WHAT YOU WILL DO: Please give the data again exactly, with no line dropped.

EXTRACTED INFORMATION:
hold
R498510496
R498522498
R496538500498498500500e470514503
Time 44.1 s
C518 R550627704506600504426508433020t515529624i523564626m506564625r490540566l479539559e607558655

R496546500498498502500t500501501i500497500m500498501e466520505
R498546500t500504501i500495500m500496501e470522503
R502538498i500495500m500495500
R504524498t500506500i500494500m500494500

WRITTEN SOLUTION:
hold
R498510496
R498522498
R496538500498498500500e470514503
Time 44.1 s
C518 R550627704506600504426508433020t515529624i523564626m506564625r490540566l479539559e607558655

R496546500498498502500t500501501i500497500m500498501e466520505
R498546500t500504501i500495500m500496501e470522503
R502538498i500495500m500495500
R504524498t500506500i500494500m500494500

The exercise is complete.